WASHINGTON -(Dow Jones)- Google co-founder Larry Page on Wednesday called on the Federal Communications Commission to give companies unlicensed access to television airwaves before the November election.
Page also said the multiple rounds of tests conducted by FCC engineers are highly unusual, and he accused broadcasters and wireless microphone manufacturers who oppose the proposal of creating unneeded controversy.
Broadcasters and wireless microphone manufacturers are concerned that the mobile devices Google and other companies want to build on static channels will cause interference with their signals.
Access to the vacant TV channels, sometimes called "white spaces," is a top priority for Google and other technology giants such as Microsoft, Dell and Motorola.
"All the FCC needs to say is that we will allow people to use the spectrum in an unlicensed way if their devices don't interfere. Literally, that one sentence, that's all that needs to be said," Page said at a briefing sponsored by the Wireless Innovation Alliance, a coalition lobbying for access to the empty channels.
In addition to Google, Microsoft, Dell and Motorola, the coalition also includes consumer advocates, civil rights groups and rural organizations.
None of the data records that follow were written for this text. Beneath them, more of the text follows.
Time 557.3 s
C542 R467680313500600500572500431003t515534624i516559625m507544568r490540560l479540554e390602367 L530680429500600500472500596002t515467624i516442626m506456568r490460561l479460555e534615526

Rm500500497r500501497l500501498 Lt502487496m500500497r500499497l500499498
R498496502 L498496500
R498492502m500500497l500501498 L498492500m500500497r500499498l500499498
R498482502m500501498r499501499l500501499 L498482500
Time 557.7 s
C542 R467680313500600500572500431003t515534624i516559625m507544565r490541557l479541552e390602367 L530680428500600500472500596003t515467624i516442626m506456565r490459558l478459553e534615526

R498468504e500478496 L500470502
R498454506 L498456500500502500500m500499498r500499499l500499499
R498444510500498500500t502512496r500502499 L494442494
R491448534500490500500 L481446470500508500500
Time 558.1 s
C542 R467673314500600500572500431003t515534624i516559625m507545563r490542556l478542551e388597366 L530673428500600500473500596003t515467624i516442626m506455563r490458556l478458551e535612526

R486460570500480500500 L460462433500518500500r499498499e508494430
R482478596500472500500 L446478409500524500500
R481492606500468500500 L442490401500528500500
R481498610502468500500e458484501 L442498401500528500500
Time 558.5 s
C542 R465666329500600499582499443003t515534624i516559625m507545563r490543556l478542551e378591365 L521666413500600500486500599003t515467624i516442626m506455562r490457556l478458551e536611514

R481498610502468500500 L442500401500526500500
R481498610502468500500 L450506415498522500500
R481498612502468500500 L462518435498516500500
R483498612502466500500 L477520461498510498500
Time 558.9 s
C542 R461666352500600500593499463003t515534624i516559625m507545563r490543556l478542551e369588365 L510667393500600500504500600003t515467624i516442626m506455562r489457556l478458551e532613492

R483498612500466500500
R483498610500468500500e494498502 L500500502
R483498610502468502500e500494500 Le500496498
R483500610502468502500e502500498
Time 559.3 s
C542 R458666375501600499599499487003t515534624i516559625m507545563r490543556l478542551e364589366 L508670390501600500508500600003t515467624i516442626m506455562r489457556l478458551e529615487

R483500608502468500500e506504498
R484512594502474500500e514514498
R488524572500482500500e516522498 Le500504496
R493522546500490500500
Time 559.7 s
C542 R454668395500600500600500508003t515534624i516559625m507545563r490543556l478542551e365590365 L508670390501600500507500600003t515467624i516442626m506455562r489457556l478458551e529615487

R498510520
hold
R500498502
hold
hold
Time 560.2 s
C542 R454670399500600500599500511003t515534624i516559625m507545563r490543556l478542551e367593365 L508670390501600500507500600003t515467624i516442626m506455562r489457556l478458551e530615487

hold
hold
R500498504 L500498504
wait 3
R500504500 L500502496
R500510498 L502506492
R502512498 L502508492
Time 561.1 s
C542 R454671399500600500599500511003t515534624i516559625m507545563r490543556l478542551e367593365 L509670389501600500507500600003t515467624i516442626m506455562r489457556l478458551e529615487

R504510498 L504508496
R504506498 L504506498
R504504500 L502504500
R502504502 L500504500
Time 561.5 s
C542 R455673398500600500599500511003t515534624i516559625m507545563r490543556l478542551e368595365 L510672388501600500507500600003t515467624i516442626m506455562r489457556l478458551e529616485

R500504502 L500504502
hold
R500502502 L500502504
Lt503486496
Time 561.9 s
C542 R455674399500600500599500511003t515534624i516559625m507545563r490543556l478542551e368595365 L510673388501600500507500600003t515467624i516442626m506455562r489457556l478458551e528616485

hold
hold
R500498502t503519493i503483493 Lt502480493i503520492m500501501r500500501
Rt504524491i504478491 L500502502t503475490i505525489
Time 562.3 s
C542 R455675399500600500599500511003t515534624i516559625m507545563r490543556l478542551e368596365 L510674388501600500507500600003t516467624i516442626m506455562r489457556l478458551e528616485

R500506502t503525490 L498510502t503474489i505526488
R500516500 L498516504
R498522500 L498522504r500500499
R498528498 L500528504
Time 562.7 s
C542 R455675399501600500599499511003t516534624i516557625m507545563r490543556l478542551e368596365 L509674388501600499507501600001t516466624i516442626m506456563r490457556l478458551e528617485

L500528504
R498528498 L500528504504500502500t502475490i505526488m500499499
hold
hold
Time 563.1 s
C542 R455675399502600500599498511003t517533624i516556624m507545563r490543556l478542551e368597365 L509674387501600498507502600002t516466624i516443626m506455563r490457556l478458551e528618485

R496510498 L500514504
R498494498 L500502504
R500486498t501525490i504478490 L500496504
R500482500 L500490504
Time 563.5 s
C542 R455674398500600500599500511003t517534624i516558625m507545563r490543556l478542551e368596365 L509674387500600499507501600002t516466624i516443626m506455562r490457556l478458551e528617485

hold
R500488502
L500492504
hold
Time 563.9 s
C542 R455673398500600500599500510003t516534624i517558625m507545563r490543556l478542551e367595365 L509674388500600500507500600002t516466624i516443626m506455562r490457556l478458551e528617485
Page visited Washington in May to ask the FCC and Congress for the ability to use the vacant channels. His appearance in Washington on Wednesday is part of a public campaign Google is conducting to get the FCC to act. Google has generated more than 16,000 comments to the agency.
FCC engineers completed a series of field and lab tests this summer on prototype white space devices to determine whether they could detect and avoid live TV channels and wireless microphones.
Page said the tests were successful, but he also suggested that they weren't necessary. "In general, when the FCC has done things, they haven't said, 'Oh you have to prove that you might be able to do this thing before you really do it in order for us to say you can do it.' You've got this kind of convoluted logic."
FCC engineers are now compiling the information to share with the five commissioners. FCC Chairman Kevin Martin said Tuesday he wants the commission to act before the end of the year, but he hasn't committed to voting on the white spaces proposal before the election.
Like Page, Martin favors giving companies unlicensed access to the vacant airwaves if there isn't interference. Responding to Page's comments Wednesday, FCC spokesman Robert Kenny said, "We'd like to see the spectrum used more efficiently."
Page noted that 95% of TV spectrum goes unused.
National Association of Broadcasters Executive Vice President Dennis Wharton said Google's petition drive for access to the TV spectrum is dwarfed by the many millions of U.S. households with televisions. "Absent proven interference protection, Google's gamble on the future of television is not a risk Americans should be asked to take," he said.
During the FCC tests, the prototype white space devices generally were able to detect both TV signals and live wireless microphones, although industry engineers on both sides said there were some hiccups.
The FCC didn't test the prototypes with low-power wireless microphones that operate on live TV channels. During some of the tests, Page said wireless microphone operators skewed the results. Google officials suspect that the mikes were broadcasting on live TV channels rather than on vacant ones.
"They're expecting our side of this, people to be able to detect wireless microphones that were actually broadcasting on the same channel as the TV stations. And that's impossible. There's no way to do that," he said.
"What I'm telling you is that the test was rigged, deliberately," Page said. "If you're trying to detect a wireless microphone that's on the same frequency as a television station that's broadcasting at way more power, you're going to detect the television station, not the wireless microphone. It's not rocket science."
Shure Inc., the nation's largest wireless microphone manufacturer, disputed Page's statement. "The FCC's wireless microphone field tests were carefully planned and thoroughly executed based on sound engineering science and real-world operating scenarios," said Mark Brunner, Shure's senior director of public and industry relations.
"These tests were open to the public, and those who choose to discount the results, which have not yet been published, had every option to be present and to witness them for themselves," Brunner said.
With the nod from the FCC, Page said hundreds of millions of dollars would be immediately invested in white space devices that would meet a noninterference standard, and he accused the opponents of standing in the way.
"What's being debated now is, 'Oh, there might be issues, so those can never be solved, so we should never let you try,'" Page said.